Dificid's Indications
1. Indications
For the treatment of *Clostridium difficile*-associated diarrhea (CDAD) in adults and children aged 6 months and older.
2. Population Indications
Adults and children aged 6 months to 18 years, for confirmed or highly suspected infections caused by *Clostridium difficile*.
To reduce the development of drug-resistant bacteria and maintain the effectiveness of difacic acid and other antimicrobial agents, difacic acid should only be used to treat infections proven or strongly suspected to be caused by Clostridium difficile.
Difacic Acid (Dificid) Dosage and Administration
1. Standard Adult Dose
200 mg twice daily for 10 consecutive days.
2. Timing of Administration
Difacic acid is not affected by food and can be taken with or without food, according to the patient's preference.
Difacic Acid (Dificid) Precautions
1. There have been reports of acute allergic reactions (angioedema, dyspnea, itching, and rash). If a severe allergic reaction occurs, difacic acid should be discontinued.

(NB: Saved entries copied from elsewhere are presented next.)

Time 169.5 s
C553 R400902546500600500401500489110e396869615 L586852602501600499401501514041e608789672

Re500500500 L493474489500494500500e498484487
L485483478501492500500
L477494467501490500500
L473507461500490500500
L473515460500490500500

2. Due to the minimal systemic absorption of difacic acid, it is expected to be ineffective in treating other types of infections. Difacic acid should only be used to treat Clostridium difficile-associated diarrhea.
3. Difacic acid should only be used for infections proven or strongly suspected to be caused by Clostridium difficile.
Adverse Reactions/Side Effects of Dificid (Fridamycin)
1. The most common adverse reactions in adults (incidence ≥2%) include: nausea, vomiting, abdominal pain, gastrointestinal bleeding, anemia, and neutropenia.
2. The most common adverse reactions in pediatric patients treated with dificid (incidence ≥5%) include: fever, abdominal pain, vomiting, diarrhea, constipation, elevated transaminases, and rash.
Special Populations for Dificid Use
1. Pregnant Women
Data on the use of dificid are limited, but animal studies have not shown significant harm to the fetus. Use should be based on a risk-benefit analysis.
2. Lactating Women
Caution is advised when using this medication, as it is currently unknown whether dificid passes into breast milk.
3. Elderly Patients
No dose adjustment is required. Studies have shown slightly higher blood concentrations in the elderly than in younger patients, but this is not clinically significant.
4. Patients with Renal or Hepatic Impairment
No dose adjustment is required either, as the drug is hardly metabolized by the kidneys or liver.